Data suggests possibly younger patients with milder symptoms could benefit from tominersen. Does it support idea of preventative trials? Or does it rule out idea of tominersen being beneficial for other subgroups? Want to reiterate that just because benefit of this dose at frequency is in younger patients with less disease burden doesn’t mean can’t work for older patients with more disease burden. Seen in Alzheimer’s that earlier intervention shows more benefit but doesn’t mean you can’t benefit later patients. Hope is to treat whole HD community.
Potential length of study – would it be possible to see benefit if treatment longer period of time? Recommendation came from iDMC review of data. Safety needs to be number one priority. Saw in treatment every 8 weeks that outcomes were in unfavorable direction and recommendation was to stop dosing. Might have seen different outcomes if treatment continued, but safety needs to be most important thing for any study.

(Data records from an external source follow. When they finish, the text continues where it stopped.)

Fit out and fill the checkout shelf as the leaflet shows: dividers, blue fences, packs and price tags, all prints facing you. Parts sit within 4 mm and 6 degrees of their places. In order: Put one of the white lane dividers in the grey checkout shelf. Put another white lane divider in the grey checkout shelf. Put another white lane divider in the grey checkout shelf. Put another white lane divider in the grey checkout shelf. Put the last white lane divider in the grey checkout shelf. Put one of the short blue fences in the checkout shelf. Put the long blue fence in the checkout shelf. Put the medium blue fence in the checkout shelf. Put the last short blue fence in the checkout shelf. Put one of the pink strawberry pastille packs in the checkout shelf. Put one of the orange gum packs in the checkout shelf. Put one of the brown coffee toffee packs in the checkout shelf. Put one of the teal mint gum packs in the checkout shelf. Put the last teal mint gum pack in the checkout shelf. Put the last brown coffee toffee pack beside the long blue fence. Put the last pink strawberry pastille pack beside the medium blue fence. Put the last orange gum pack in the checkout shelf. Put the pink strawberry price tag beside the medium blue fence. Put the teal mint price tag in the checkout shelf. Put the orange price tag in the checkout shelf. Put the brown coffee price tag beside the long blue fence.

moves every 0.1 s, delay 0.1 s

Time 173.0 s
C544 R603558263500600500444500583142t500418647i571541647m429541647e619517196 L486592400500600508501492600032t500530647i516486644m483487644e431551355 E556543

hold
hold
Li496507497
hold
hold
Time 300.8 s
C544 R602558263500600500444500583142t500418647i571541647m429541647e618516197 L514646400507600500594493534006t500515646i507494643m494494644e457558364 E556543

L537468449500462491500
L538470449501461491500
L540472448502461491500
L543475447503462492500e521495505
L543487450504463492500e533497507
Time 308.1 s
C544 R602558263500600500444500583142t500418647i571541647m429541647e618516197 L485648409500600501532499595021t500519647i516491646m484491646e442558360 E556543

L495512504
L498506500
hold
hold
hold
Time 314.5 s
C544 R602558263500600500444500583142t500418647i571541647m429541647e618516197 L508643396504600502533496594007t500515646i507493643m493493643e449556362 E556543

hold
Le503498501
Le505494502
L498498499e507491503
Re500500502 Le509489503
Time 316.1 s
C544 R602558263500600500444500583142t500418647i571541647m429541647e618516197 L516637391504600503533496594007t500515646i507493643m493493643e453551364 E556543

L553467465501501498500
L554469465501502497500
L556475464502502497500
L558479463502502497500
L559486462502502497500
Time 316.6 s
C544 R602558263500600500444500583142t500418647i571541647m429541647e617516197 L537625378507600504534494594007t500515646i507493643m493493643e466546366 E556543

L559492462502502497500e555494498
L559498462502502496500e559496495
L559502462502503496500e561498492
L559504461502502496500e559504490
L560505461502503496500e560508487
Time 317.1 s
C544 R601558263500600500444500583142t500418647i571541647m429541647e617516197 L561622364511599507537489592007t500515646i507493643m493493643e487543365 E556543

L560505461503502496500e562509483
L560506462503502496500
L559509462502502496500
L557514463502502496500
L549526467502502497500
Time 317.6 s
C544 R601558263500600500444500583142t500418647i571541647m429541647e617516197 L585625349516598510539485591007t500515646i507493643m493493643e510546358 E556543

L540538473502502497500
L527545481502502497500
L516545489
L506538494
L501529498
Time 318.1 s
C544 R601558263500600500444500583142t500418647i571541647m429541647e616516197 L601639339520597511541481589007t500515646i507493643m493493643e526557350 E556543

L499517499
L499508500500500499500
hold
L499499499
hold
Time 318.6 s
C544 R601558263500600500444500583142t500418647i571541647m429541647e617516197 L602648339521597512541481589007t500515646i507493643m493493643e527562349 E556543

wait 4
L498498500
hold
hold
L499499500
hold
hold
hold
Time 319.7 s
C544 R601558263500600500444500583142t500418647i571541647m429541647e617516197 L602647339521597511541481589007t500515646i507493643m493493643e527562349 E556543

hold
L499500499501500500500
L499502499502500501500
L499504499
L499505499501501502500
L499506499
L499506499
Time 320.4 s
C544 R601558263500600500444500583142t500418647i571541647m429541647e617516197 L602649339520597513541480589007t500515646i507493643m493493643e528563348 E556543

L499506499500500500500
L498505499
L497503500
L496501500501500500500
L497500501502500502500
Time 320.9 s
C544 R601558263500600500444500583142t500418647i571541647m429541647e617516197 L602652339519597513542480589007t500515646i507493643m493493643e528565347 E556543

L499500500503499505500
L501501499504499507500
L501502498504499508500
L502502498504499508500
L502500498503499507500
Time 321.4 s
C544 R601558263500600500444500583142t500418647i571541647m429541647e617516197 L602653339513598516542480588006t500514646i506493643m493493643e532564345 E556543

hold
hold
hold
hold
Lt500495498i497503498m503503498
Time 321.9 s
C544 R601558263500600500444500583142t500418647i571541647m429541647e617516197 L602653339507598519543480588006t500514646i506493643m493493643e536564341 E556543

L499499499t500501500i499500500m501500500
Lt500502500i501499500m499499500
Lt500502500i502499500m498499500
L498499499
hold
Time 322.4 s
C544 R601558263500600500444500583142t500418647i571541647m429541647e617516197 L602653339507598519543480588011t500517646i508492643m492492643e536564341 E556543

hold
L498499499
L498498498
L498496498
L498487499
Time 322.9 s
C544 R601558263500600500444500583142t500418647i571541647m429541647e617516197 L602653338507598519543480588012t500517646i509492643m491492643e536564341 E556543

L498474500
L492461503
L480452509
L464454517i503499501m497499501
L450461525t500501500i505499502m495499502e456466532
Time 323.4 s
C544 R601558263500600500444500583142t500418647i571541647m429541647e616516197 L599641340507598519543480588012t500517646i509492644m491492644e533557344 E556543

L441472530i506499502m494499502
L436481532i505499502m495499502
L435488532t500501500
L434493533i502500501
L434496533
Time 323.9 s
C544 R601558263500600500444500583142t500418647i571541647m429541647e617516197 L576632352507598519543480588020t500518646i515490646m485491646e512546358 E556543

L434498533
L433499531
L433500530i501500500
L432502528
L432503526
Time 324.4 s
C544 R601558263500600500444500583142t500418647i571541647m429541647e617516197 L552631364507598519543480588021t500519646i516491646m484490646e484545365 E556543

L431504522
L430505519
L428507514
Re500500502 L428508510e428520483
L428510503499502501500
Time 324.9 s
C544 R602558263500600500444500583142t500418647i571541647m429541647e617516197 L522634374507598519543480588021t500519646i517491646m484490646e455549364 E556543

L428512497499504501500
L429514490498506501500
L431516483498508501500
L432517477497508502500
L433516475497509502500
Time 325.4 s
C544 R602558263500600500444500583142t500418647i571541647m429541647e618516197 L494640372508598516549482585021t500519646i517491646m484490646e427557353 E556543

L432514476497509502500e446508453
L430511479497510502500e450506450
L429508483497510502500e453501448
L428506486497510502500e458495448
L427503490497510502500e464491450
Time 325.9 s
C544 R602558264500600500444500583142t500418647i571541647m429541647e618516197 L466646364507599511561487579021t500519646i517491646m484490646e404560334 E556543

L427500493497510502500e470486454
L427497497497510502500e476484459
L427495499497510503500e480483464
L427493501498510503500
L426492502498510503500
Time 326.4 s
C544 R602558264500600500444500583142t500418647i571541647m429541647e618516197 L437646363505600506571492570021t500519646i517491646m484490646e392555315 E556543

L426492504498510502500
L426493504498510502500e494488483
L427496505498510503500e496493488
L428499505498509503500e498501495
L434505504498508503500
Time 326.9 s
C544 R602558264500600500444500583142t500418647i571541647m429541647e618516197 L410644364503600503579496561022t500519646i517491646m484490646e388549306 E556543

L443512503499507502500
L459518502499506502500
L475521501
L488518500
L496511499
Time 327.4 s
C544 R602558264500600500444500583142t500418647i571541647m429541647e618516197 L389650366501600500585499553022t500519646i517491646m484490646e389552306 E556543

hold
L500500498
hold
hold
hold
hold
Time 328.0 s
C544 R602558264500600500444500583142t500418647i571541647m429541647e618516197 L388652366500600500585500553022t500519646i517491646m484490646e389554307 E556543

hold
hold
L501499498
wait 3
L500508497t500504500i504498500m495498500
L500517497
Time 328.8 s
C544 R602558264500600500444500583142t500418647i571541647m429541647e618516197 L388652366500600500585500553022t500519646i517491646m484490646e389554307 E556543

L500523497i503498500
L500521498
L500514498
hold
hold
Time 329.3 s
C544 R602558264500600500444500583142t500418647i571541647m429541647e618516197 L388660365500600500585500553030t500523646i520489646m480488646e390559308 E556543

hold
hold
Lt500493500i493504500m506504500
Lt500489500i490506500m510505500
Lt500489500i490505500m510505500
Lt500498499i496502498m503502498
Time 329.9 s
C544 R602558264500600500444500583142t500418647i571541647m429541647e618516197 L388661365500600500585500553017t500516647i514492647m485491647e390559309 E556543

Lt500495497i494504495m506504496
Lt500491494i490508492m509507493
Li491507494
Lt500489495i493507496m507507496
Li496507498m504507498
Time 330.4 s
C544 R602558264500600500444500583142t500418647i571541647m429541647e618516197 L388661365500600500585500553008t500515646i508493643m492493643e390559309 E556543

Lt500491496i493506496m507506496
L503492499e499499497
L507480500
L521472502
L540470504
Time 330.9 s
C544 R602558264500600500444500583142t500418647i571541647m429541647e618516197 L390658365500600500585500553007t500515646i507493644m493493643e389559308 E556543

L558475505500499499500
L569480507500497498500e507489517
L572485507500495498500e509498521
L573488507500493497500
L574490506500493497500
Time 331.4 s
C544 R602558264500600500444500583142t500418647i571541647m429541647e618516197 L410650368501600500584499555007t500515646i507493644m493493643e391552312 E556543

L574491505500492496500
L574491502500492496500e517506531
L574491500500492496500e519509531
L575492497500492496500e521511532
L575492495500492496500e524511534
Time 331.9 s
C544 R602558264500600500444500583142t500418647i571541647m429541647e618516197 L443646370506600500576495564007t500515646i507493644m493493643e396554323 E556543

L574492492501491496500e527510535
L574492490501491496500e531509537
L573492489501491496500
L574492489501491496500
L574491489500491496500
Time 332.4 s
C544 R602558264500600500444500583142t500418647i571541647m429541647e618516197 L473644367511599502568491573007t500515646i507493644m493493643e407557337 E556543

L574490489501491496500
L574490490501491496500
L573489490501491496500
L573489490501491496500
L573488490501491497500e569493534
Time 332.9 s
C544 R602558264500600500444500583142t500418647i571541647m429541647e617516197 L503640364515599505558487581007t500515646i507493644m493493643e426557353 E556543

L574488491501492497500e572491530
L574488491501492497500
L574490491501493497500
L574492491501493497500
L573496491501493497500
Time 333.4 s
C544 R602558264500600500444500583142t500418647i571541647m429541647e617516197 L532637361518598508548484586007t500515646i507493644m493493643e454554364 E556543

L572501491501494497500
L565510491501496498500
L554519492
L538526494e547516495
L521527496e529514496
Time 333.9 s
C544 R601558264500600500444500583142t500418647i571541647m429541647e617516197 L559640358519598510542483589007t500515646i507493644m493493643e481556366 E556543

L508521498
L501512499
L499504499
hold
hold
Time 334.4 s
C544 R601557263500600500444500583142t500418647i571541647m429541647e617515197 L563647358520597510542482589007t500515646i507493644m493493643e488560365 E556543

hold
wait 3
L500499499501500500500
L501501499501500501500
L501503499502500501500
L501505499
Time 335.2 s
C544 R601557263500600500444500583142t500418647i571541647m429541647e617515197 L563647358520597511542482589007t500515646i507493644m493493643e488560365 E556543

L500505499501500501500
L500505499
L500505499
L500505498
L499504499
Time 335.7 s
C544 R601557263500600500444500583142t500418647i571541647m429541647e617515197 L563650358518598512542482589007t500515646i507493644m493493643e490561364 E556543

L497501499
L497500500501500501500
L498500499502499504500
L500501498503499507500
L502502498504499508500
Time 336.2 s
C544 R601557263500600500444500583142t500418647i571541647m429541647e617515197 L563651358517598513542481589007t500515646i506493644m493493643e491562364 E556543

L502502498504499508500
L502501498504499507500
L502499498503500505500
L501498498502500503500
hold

Is there any last bit of advice or words of encouragement to share with everyone? From a patient perspective, what’s the reason to believe? Very disappointed that we had to stop dosing early in March. We’re encouraged by robustness of this study and how it was designed and conducted. We can learn a lot from it, even though we had to stop dosing, study is not a failure. Pleased to share what we learned in last 9 months. We were able to answer some questions, but we have many more questions. The field is still moving forward not just with tominersen, but with other trials working toward the same goal.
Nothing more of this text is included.